實驗結果得知，植入適當晶種層可改善鐵酸鉍薄膜在鉑金底電極上不易結晶的問題，可降低鐵酸鉍薄膜結晶溫度；二次離子質譜儀(SIMS)，分析發現植入氧化鈰晶種層於B*FO薄膜及鉑金底電極之間，可避免單獨B*FO薄膜中鉍元素擴散進入底電極。
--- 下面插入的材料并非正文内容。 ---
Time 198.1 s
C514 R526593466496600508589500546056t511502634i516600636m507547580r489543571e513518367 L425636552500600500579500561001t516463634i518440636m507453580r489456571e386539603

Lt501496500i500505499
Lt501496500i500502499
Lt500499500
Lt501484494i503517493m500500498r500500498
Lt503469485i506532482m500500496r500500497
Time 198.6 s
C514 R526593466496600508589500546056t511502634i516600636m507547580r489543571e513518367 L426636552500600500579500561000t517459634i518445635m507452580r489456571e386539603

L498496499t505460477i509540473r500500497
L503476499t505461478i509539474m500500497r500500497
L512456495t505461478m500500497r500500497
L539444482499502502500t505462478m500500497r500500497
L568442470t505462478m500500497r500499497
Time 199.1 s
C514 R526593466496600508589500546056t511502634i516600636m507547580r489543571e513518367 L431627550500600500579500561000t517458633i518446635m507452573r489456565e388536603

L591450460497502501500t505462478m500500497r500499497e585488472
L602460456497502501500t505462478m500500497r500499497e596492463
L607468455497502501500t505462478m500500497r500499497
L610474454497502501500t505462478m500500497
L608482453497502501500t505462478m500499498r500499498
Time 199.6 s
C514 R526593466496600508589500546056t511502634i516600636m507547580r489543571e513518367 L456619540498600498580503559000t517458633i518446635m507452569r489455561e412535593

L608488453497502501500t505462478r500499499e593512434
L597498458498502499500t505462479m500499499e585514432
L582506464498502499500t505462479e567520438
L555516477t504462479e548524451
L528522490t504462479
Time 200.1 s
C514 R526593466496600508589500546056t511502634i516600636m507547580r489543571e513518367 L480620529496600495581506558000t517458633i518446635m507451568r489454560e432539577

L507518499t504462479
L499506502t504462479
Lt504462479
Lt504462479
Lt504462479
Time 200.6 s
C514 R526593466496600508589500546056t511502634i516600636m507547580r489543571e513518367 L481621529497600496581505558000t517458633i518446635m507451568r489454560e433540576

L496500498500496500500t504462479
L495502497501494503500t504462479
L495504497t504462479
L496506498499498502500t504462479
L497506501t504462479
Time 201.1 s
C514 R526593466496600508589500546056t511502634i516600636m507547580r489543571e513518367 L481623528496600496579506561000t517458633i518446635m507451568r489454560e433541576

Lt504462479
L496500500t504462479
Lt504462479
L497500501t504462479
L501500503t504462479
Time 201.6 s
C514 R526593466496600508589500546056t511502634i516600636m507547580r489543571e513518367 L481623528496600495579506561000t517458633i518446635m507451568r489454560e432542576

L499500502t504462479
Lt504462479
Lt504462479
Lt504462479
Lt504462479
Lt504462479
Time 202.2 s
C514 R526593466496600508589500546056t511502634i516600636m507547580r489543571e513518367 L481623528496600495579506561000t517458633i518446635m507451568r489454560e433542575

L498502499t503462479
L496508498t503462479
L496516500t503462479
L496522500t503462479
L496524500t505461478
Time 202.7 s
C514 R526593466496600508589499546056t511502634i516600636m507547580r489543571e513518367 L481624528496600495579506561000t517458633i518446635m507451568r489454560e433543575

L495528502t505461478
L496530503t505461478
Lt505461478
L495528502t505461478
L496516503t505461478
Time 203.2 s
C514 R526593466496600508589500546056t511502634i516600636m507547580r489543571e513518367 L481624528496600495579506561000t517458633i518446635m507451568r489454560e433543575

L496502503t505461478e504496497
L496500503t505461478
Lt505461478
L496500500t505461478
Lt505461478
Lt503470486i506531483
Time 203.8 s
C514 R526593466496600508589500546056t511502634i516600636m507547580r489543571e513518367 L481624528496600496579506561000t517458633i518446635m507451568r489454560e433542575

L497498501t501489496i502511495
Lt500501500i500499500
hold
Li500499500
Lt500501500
植入氧化鈰晶種層於底層、上表面、三明治結構的複合薄膜皆可將單獨鐵酸鉍薄膜的漏電流降低至少一個次方約為10-8至10-7 A/cm2；電場-電流密度分析，鐵酸鉍及其複合薄膜皆呈現空間電荷限制傳導機制(SCLC mechanism)，植入各晶種層後皆降低單獨B*FO薄膜的轉換電場(Etr，Ohmic conduction→SCLC)及Trap-filled limited電場(ETFL)，應與薄膜中載子濃度及晶粒尺寸有關。複合薄膜電滯曲線中的殘留極化量(2Pr)印證X光繞射推導之結晶優選方向，並將主導各複合薄膜鐵電性質，亦使鐵電性質表現相雷同；複合薄膜的矯頑電場(2Ec)會因鐵電域壁移動受到晶粒尺寸、空間電荷、帶電缺陷限制而改變。低電場量測時，BiOx-B*FO複合薄膜有較高的鐵電極化量2Pr (4.96μC/cm2 at 250kV/cm)，應與BiOx晶種層幫助BFO(110)面成長有關；三明治結構CeO2-B*FO-CeOx複合薄膜由於漏電流相當低，外加電場至700kV/cm，依然有飽和的電滯曲線，使鐵酸鉍複合薄膜鐵電性質明顯展現(15.44μC/cm2)。從介電常數與頻率分析，底層植入氧化鈰、氧化鉍晶種層可使BFO薄膜介電常數增大約兩倍；同時該薄膜具有較低的ETFL電場，推測是空間電荷所造成介電發散特性。植入晶種層後可改善鐵酸鉍薄膜磁性質，CeOx-BFO薄膜平行膜面所量測磁滯曲線中(2kOe)的飽和磁化量(2Ms)高達15.43emu/cm3、殘留磁化量(2Mr)為1.44emu/cm3，推測是Fe2+比例增加及螺旋排列的磁矩間夾角改變，造成淨磁化量增加。Fe2O3-BFO-FeOx薄膜平行膜面量測(2kOe)的飽和磁化量(2Ms)高達103.2emu/cm3、殘留磁化量(2Mr)為5.88emu/cm3，推測因具有α-Fe2O3及氧空缺(Vo..)。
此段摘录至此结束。